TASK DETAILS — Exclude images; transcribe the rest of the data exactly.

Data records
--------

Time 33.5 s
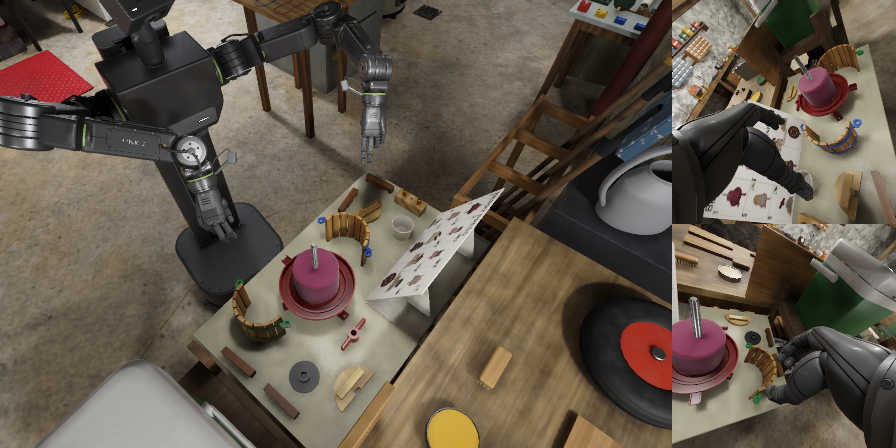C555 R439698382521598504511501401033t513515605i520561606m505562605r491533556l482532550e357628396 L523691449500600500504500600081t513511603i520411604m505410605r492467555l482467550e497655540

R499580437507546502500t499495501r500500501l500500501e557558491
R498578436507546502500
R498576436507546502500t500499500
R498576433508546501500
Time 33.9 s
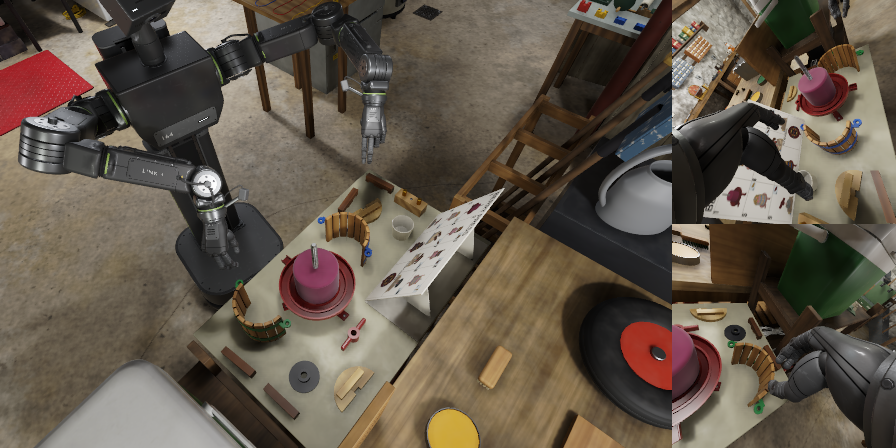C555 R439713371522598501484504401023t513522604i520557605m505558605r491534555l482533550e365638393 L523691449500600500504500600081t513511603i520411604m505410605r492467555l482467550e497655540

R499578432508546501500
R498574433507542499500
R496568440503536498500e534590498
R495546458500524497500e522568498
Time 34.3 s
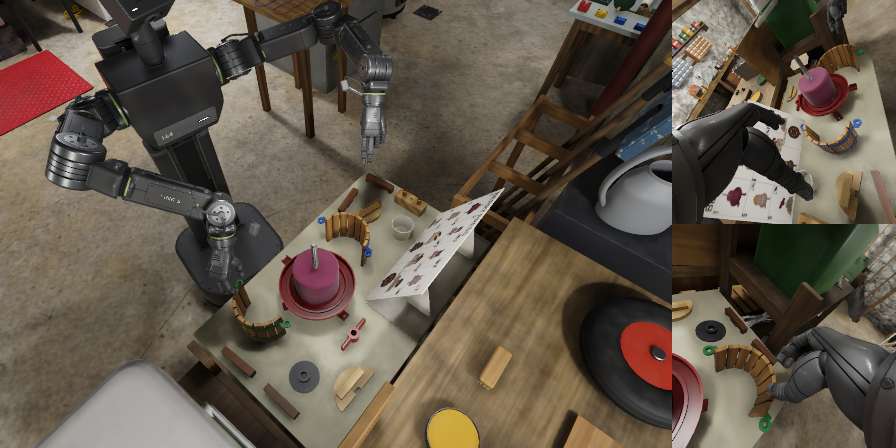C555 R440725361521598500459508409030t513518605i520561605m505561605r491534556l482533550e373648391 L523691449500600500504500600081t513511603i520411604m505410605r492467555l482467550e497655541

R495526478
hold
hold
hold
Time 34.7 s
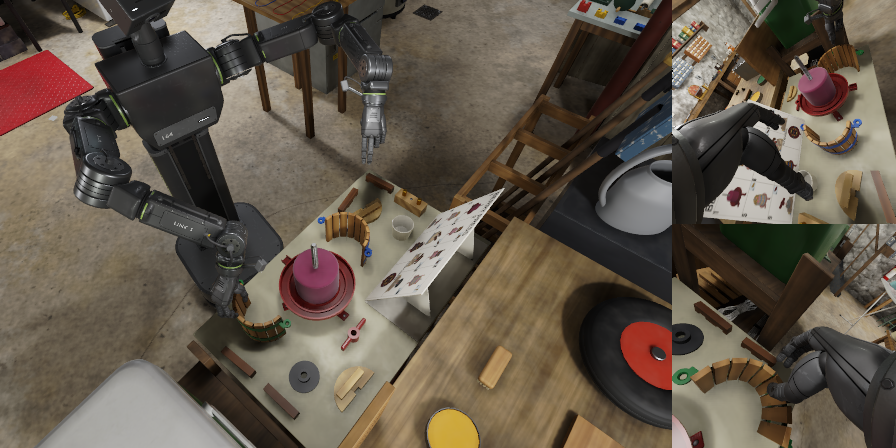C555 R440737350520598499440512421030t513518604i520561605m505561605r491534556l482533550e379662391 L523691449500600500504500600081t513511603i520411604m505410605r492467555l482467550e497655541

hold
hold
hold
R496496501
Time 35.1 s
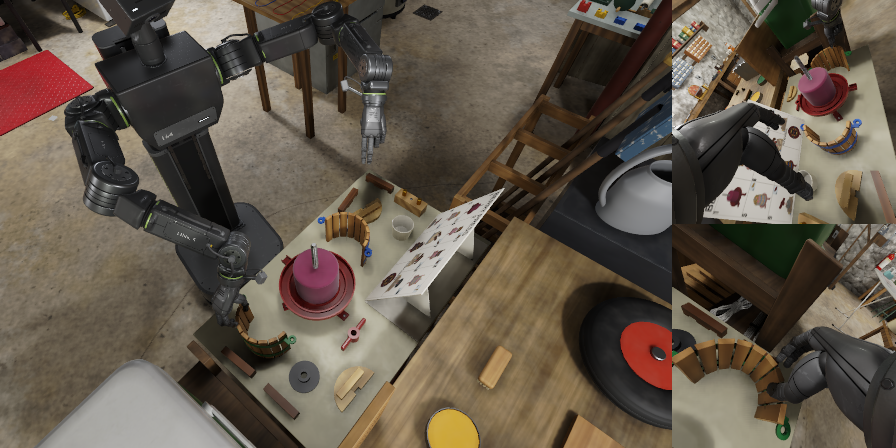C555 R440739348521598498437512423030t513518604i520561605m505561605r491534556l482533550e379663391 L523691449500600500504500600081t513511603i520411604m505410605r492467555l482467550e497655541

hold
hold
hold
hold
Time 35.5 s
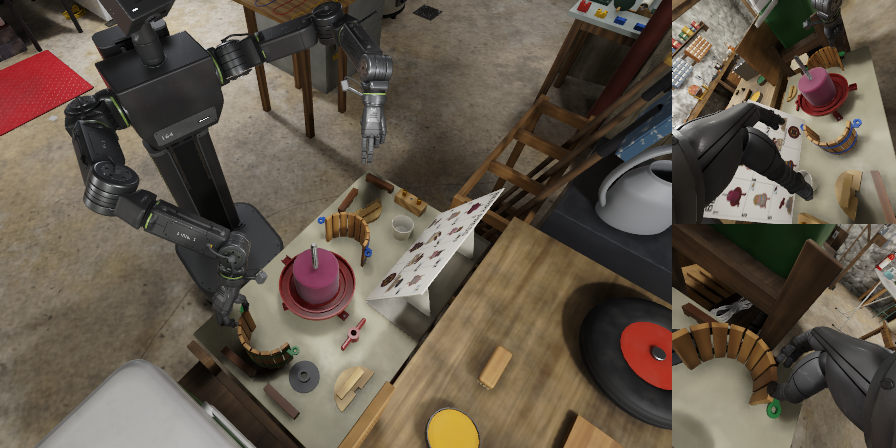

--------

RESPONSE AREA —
Time 33.5 s
C555 R439698382521598504511501401033t513515605i520561606m505562605r491533556l482532550e357628396 L523691449500600500504500600081t513511603i520411604m505410605r492467555l482467550e497655540

R499580437507546502500t499495501r500500501l500500501e557558491
R498578436507546502500
R498576436507546502500t500499500
R498576433508546501500
Time 33.9 s
C555 R439713371522598501484504401023t513522604i520557605m505558605r491534555l482533550e365638393 L523691449500600500504500600081t513511603i520411604m505410605r492467555l482467550e497655540

R499578432508546501500
R498574433507542499500
R496568440503536498500e534590498
R495546458500524497500e522568498
Time 34.3 s
C555 R440725361521598500459508409030t513518605i520561605m505561605r491534556l482533550e373648391 L523691449500600500504500600081t513511603i520411604m505410605r492467555l482467550e497655541

R495526478
hold
hold
hold
Time 34.7 s
C555 R440737350520598499440512421030t513518604i520561605m505561605r491534556l482533550e379662391 L523691449500600500504500600081t513511603i520411604m505410605r492467555l482467550e497655541

hold
hold
hold
R496496501
Time 35.1 s
C555 R440739348521598498437512423030t513518604i520561605m505561605r491534556l482533550e379663391 L523691449500600500504500600081t513511603i520411604m505410605r492467555l482467550e497655541

hold
hold
hold
hold
Time 35.5 s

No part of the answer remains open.